Interviews (1994-2000)

La meilleure, celle qui me reste, c’est Femi Kuti. Ce n’est pas du tout mon domaine musical mais là, 
ce n’est clairement pas un vendeur de savonnettes, c’est un type qui a beaucoup de choses à dire sur le néo-colonialisme, l’Afrique, le pouvoir corrompu de son pays chaotique, sa légende de père… C’était totalement hors de ma zone de confort mais ça donnait davantage l’impression de faire du vrai journalisme que de la branlette geek de consommateur de musique. Les pires, c’étaient celles avec les mecs qui se la ramènent grave, les gros blaireaux prétentieux genre Les Claypool et son connard de batteur dans Primus, Dominique Dalcan (surnommé Fantômas par Mofo mais il croyait que ça venait de moi, haha) et Richie Hawtin (je ne suis cela dit pas du tout certain que je l’ai rencontré pour RifRaf, celui-là).

11 septembre (2001)

Printemps 2001 : sous pseudo, parti par la porte, rentré par la fenêtre, je fais le malin, je fais l'oiseau de mauvaise augure et j'écris que 10 000 HZ Legend de Air est la bande sonore parfaite pour savourer l'Apocalypse ou un truc du genre.
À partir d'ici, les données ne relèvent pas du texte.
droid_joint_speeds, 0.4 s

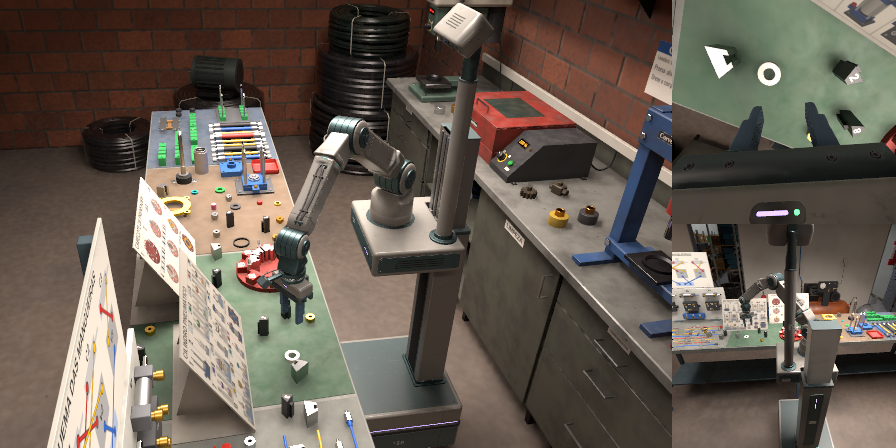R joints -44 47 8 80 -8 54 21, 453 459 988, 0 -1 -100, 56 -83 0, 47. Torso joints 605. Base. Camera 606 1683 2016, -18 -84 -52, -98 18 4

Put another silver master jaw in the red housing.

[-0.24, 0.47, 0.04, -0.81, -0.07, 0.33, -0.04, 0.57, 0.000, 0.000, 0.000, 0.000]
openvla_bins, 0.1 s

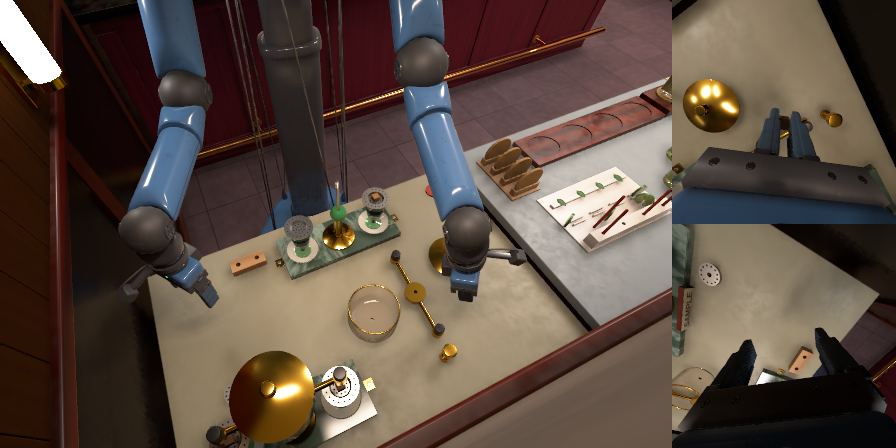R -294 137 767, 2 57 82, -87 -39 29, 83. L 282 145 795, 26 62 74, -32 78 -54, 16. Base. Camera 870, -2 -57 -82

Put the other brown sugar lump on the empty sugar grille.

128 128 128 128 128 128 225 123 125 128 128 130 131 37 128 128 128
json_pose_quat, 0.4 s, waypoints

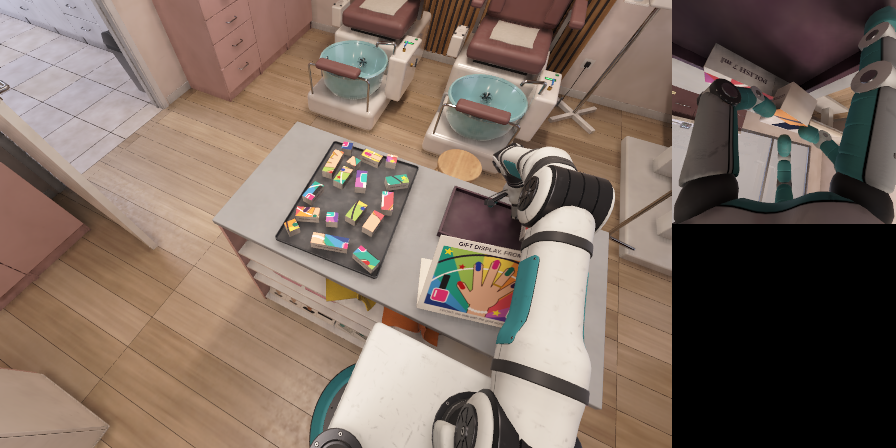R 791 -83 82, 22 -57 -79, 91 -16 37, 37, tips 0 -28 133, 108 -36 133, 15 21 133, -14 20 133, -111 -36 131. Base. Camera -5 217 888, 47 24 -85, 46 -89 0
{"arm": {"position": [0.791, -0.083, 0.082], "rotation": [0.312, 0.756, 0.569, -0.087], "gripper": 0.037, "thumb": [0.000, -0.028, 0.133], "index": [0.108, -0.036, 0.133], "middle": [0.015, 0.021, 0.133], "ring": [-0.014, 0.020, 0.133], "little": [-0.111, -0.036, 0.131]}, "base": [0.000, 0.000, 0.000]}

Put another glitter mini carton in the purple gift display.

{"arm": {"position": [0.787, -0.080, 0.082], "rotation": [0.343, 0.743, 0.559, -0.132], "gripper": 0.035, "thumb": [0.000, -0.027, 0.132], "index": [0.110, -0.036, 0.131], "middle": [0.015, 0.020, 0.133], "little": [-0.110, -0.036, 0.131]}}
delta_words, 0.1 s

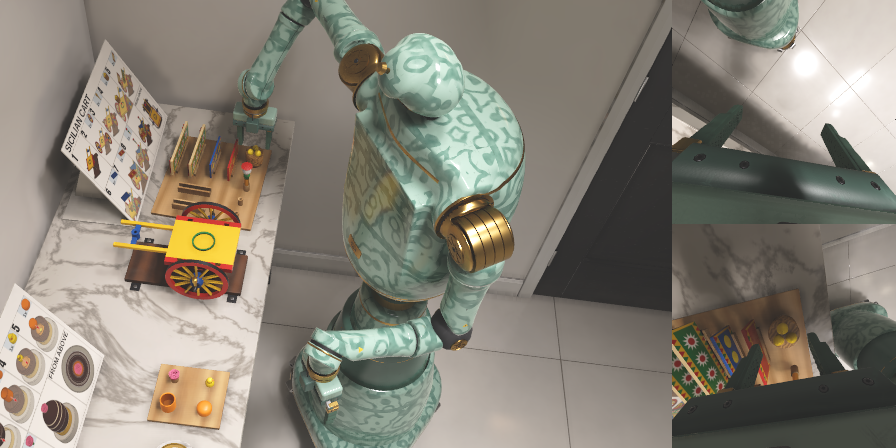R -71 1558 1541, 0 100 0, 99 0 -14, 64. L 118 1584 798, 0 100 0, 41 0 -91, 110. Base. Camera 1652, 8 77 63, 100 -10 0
Le 11 septembre de la même année, le groupe joue aux Halles de Schaerbeek dans une ambiance forcément de merde. Dans la salle, on distingue très bien qui a déjà vu les images à la télé et se demande comment tout cela va tourner et qui est venu direct du bureau et lâche des vannes sur les Américains qui le méritent bien et l’amour des Arabes pour les couteaux quand il y a bagarre. On a depuis compris que ce n’était pas l’Apocalypse, juste la fin d’un monde. Celui de la musique molle des nineties, de Beck superstar et de l’adjectif “lynchéen” pour qualifier un truc à la fois stylé et glauque.

1 commentaire:

  1. Elle est ou cette cassette du Wu-Tang, je veux l'écouter !!!!